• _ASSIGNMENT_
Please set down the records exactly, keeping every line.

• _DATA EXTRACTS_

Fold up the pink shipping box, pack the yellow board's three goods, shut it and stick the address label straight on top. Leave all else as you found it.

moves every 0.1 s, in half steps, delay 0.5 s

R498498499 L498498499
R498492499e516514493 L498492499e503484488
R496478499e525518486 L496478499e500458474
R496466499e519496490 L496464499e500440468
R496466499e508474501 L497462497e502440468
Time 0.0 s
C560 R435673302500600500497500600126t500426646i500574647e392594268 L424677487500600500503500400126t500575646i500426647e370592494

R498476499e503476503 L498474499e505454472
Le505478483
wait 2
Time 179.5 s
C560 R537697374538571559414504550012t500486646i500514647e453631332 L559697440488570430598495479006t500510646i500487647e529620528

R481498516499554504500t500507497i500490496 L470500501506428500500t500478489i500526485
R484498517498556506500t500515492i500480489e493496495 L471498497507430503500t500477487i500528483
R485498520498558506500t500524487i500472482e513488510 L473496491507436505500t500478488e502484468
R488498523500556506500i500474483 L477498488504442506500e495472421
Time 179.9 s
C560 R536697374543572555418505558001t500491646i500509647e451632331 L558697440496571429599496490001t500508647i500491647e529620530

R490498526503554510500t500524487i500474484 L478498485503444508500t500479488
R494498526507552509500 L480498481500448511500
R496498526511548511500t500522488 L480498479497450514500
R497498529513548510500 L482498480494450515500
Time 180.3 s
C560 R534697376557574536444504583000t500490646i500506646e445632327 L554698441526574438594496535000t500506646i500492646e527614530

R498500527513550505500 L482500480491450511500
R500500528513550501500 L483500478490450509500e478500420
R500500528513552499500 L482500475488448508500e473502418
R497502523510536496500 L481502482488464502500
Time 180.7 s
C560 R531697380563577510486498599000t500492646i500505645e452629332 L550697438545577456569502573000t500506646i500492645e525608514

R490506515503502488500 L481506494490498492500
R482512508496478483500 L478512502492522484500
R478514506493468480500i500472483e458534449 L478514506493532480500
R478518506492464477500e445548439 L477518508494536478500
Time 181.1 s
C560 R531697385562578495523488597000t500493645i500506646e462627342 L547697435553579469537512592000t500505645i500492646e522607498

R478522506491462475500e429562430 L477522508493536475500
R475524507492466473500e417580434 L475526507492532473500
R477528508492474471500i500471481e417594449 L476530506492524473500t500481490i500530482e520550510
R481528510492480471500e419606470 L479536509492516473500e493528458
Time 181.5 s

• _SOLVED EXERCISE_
Fold up the pink shipping box, pack the yellow board's three goods, shut it and stick the address label straight on top. Leave all else as you found it.

moves every 0.1 s, in half steps, delay 0.5 s

R498498499 L498498499
R498492499e516514493 L498492499e503484488
R496478499e525518486 L496478499e500458474
R496466499e519496490 L496464499e500440468
R496466499e508474501 L497462497e502440468
Time 0.0 s
C560 R435673302500600500497500600126t500426646i500574647e392594268 L424677487500600500503500400126t500575646i500426647e370592494

R498476499e503476503 L498474499e505454472
Le505478483
wait 2
Time 179.5 s
C560 R537697374538571559414504550012t500486646i500514647e453631332 L559697440488570430598495479006t500510646i500487647e529620528

R481498516499554504500t500507497i500490496 L470500501506428500500t500478489i500526485
R484498517498556506500t500515492i500480489e493496495 L471498497507430503500t500477487i500528483
R485498520498558506500t500524487i500472482e513488510 L473496491507436505500t500478488e502484468
R488498523500556506500i500474483 L477498488504442506500e495472421
Time 179.9 s
C560 R536697374543572555418505558001t500491646i500509647e451632331 L558697440496571429599496490001t500508647i500491647e529620530

R490498526503554510500t500524487i500474484 L478498485503444508500t500479488
R494498526507552509500 L480498481500448511500
R496498526511548511500t500522488 L480498479497450514500
R497498529513548510500 L482498480494450515500
Time 180.3 s
C560 R534697376557574536444504583000t500490646i500506646e445632327 L554698441526574438594496535000t500506646i500492646e527614530

R498500527513550505500 L482500480491450511500
R500500528513550501500 L483500478490450509500e478500420
R500500528513552499500 L482500475488448508500e473502418
R497502523510536496500 L481502482488464502500
Time 180.7 s
C560 R531697380563577510486498599000t500492646i500505645e452629332 L550697438545577456569502573000t500506646i500492645e525608514

R490506515503502488500 L481506494490498492500
R482512508496478483500 L478512502492522484500
R478514506493468480500i500472483e458534449 L478514506493532480500
R478518506492464477500e445548439 L477518508494536478500
Time 181.1 s
C560 R531697385562578495523488597000t500493645i500506646e462627342 L547697435553579469537512592000t500505645i500492646e522607498

R478522506491462475500e429562430 L477522508493536475500
R475524507492466473500e417580434 L475526507492532473500
R477528508492474471500i500471481e417594449 L476530506492524473500t500481490i500530482e520550510
R481528510492480471500e419606470 L479536509492516473500e493528458
Time 181.5 s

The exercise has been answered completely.